Анна Михайловна ласково усадила детей подле себя, дала им жаркого, хлеба с маслом и чаю. Бедняжки были до того утомлены, что с трудом глотали куски.
— А куда ты их уложишь сегодня? — спросил Григорий Матвеевич, удовлетворив свой аппетит и принимаясь за чай.
— Уж я, право, не знаю, — ответила Анна Михайловна. — В детской тесно, внизу не топлено… Вот если бы Глафира Петровна позволила им переночевать у себя в кабинете…
— Помилуйте, как же я могу не позволить, — с притворным смирением отвечала Глафира Петровна. — Ведь вы в доме хозяйка, вы, может быть, прикажете мне отдать деточкам свою постель, а самой лечь на полу, так я и это могу, только…

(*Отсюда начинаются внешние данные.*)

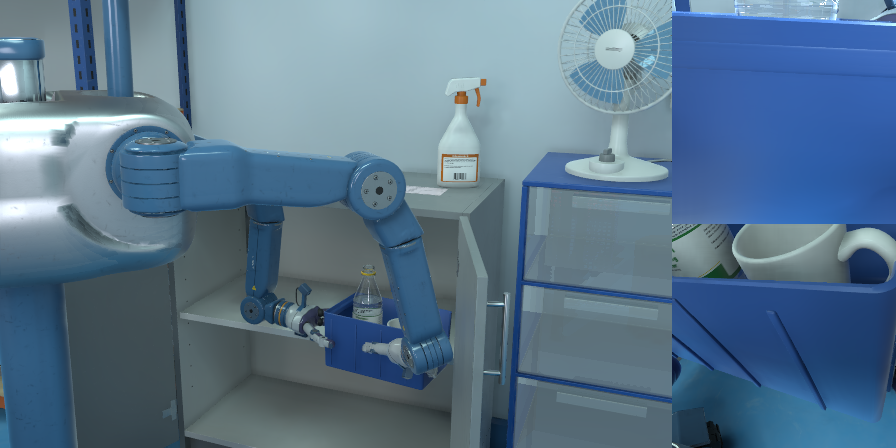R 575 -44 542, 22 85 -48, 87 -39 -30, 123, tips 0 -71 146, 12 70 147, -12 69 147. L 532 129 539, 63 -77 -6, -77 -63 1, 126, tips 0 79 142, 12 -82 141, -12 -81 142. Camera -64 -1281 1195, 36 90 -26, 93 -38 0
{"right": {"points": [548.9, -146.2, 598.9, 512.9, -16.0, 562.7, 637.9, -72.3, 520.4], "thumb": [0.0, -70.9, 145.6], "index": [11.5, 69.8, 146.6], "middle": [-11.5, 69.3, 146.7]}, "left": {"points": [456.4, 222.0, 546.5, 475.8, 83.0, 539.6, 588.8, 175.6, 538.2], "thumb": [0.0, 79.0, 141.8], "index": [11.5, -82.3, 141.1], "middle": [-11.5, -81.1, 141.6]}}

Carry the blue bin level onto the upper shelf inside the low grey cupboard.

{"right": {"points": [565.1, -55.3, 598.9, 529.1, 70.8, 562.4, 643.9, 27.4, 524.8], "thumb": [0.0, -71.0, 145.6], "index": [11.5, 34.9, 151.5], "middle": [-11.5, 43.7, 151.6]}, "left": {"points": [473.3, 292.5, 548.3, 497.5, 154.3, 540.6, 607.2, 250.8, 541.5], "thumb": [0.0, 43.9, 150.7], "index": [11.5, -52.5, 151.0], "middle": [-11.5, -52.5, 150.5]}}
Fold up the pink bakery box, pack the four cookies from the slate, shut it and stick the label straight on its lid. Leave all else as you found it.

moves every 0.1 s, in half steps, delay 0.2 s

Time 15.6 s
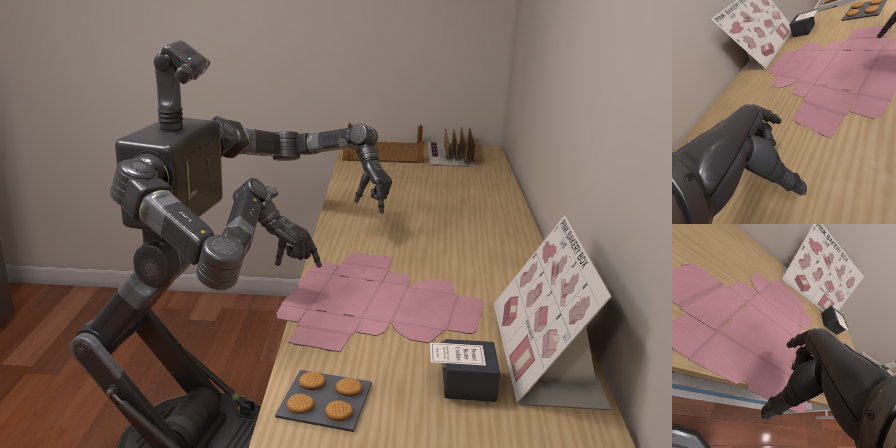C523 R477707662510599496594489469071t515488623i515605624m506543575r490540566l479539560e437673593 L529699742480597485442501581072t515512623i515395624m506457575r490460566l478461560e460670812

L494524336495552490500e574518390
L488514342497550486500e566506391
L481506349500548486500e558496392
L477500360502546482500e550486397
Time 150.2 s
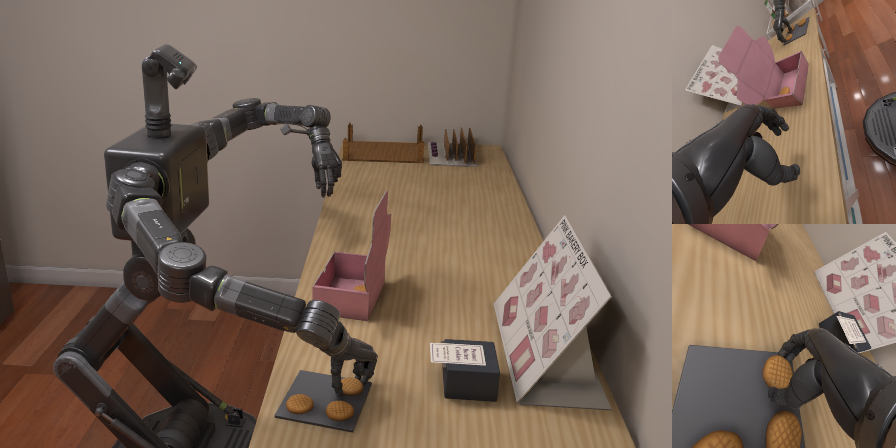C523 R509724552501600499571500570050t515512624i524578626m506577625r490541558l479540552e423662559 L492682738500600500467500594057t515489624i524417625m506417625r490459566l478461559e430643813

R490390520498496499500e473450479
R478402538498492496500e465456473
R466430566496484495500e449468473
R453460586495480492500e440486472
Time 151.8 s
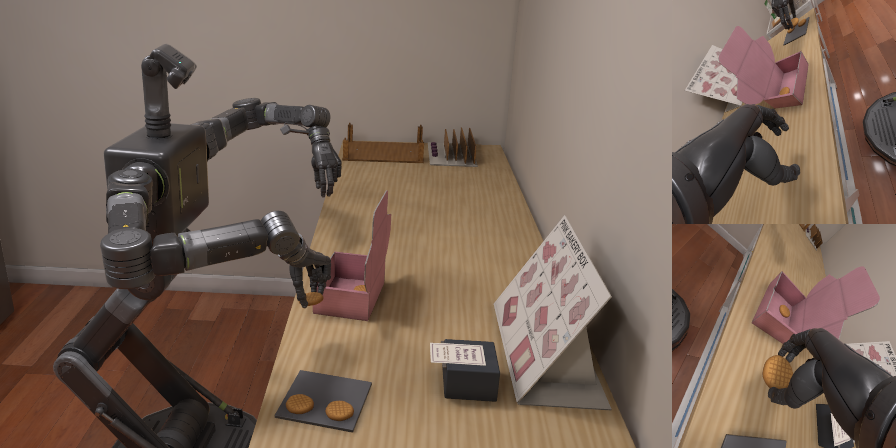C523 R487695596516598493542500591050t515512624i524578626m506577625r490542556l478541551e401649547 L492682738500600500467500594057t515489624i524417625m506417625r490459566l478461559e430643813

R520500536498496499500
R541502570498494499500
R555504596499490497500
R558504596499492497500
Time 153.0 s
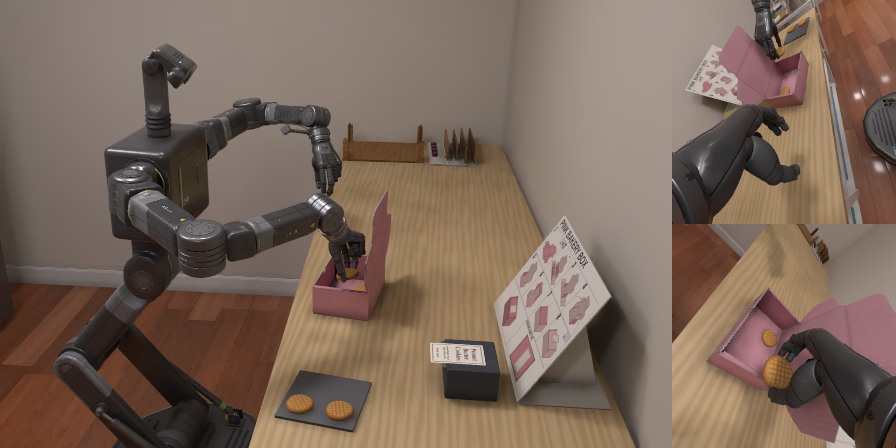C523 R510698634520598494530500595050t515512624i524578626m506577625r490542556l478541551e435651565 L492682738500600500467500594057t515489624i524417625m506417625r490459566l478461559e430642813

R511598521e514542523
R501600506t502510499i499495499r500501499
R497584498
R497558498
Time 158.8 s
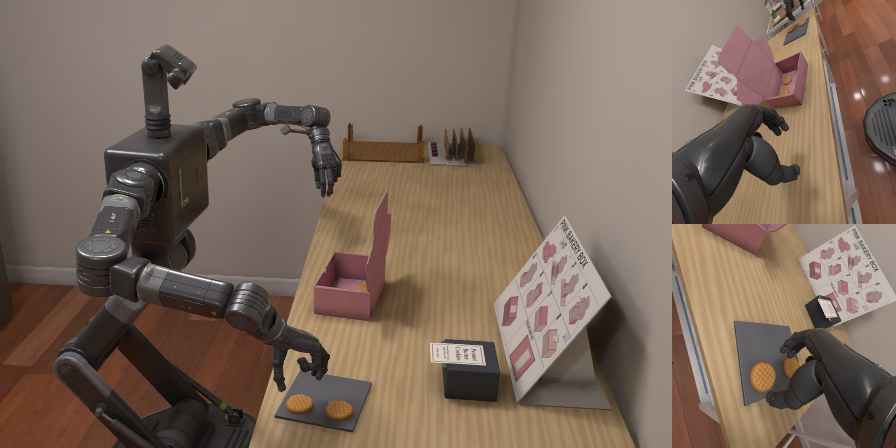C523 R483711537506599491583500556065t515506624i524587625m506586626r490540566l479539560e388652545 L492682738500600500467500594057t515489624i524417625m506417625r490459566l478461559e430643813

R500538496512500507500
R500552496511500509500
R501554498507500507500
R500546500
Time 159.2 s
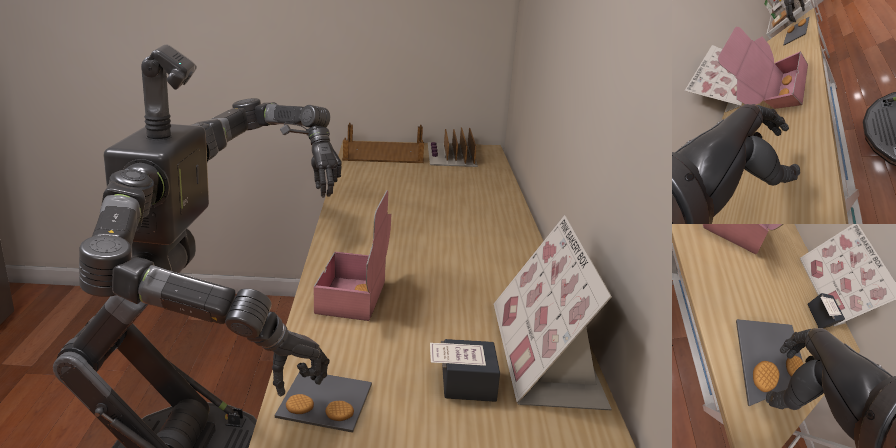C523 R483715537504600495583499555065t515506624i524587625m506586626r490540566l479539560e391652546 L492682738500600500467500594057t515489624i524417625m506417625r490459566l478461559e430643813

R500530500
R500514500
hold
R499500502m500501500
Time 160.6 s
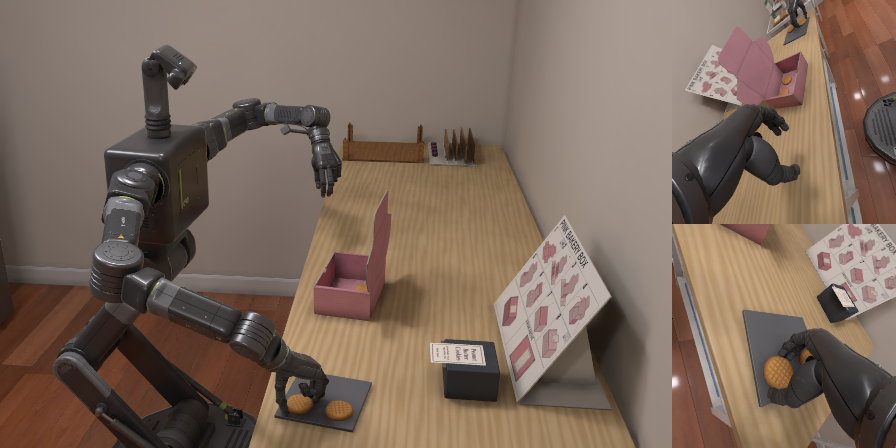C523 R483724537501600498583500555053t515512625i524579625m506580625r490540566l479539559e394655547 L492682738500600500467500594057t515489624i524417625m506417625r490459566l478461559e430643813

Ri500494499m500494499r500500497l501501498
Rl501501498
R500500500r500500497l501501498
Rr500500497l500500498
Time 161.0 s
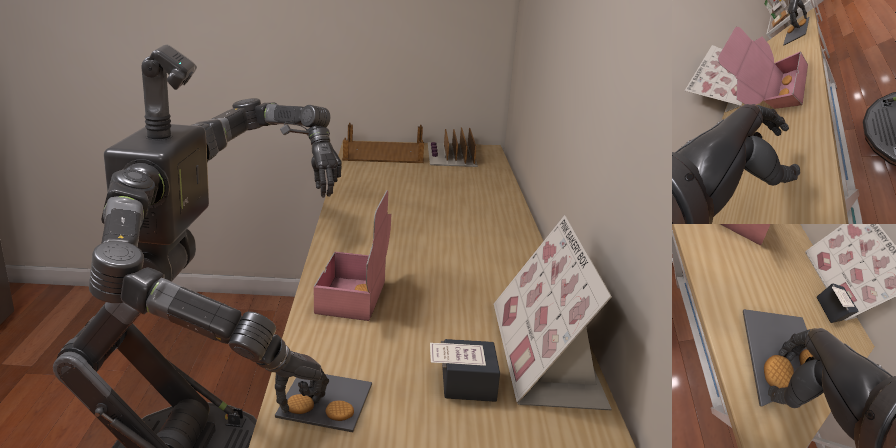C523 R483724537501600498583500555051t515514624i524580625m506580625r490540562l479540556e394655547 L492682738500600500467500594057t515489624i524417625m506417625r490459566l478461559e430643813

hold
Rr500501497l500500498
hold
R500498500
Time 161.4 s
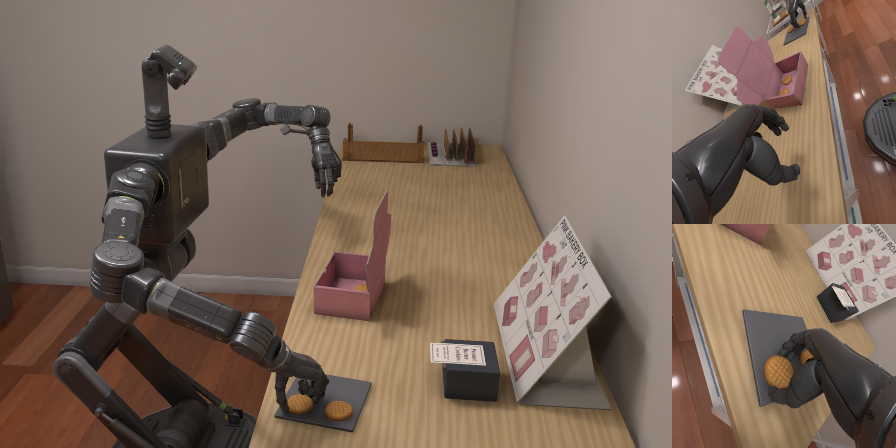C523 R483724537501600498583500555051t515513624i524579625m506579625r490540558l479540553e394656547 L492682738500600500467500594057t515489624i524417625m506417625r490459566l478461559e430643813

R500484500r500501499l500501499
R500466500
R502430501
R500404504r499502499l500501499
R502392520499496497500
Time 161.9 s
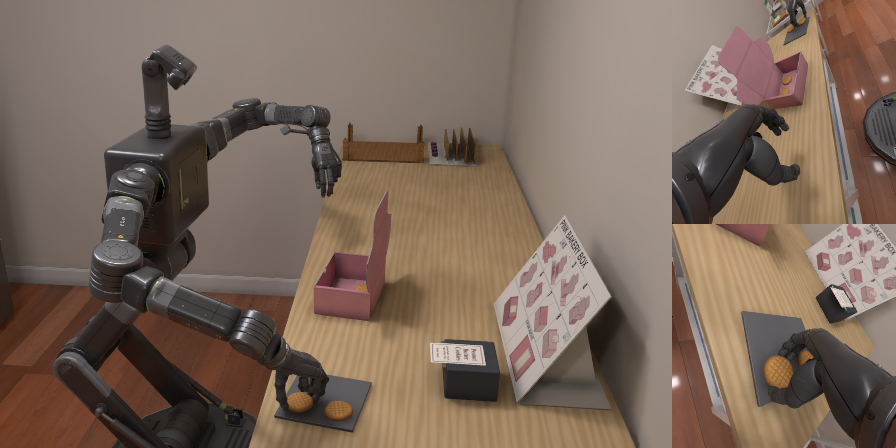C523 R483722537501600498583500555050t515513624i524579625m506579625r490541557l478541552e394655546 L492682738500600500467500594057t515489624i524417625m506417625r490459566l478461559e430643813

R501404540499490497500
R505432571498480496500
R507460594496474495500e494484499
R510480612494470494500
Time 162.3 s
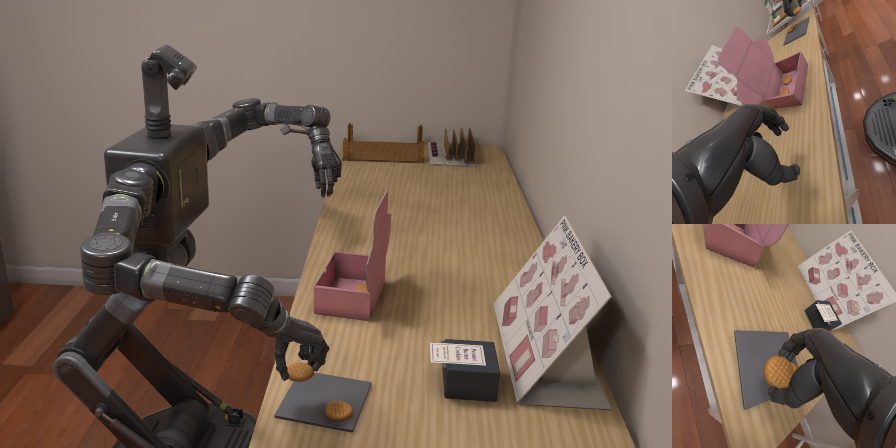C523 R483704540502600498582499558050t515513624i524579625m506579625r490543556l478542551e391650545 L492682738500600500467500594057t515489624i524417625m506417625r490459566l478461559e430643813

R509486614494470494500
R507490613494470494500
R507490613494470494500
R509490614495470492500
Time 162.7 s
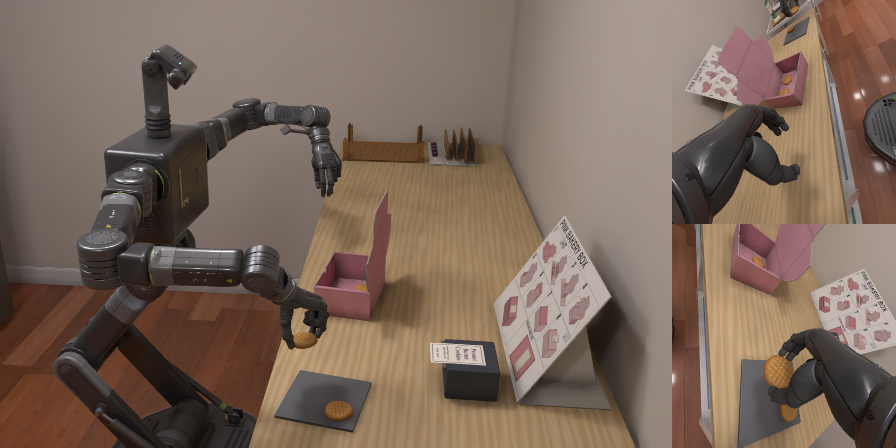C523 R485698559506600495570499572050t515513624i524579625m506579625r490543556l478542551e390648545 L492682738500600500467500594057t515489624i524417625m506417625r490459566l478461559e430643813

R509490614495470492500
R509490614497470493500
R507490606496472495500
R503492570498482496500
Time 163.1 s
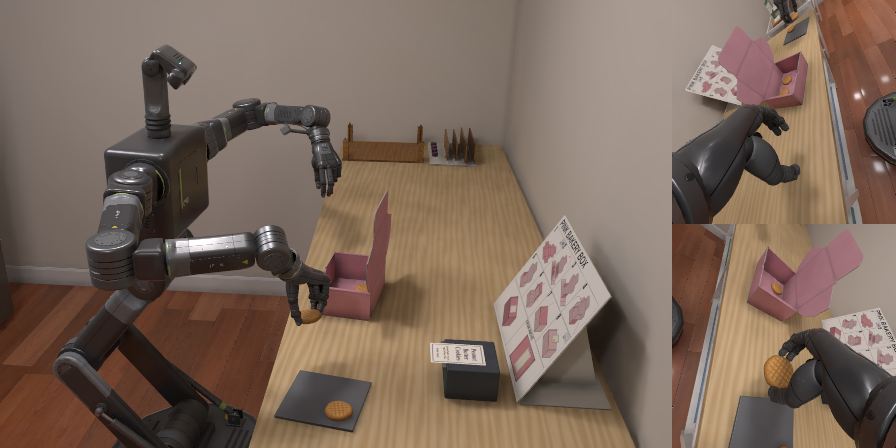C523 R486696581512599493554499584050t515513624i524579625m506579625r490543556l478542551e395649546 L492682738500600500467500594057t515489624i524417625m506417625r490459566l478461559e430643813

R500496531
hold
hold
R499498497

— Полно вздор болтать, — прервал ее Григорий Матвеевич. — Никто не просит тебя ложиться на полу, спи себе на своей кровати, а от комнаты твоей не убудет, если дети переночуют там раз. Им можно постлать перину на пол, они всячески заснут. Распорядись, Анна!
Анна Михайловна вышла из комнаты и через несколько минут вернулась за детьми. Ни Маша, ни Федя не помнили, как тетка подвела их проститься с дядей, как она проводила их в предназначенную им спальню, сама раздела и уложила их на большую перину, постланную для них в одном из углов комнаты Глафиры Петровны. Сон одолел их, и этот благодетельный сон скоро заставил их забыть и усталость, и все пережитые неприятности, и страх за будущее.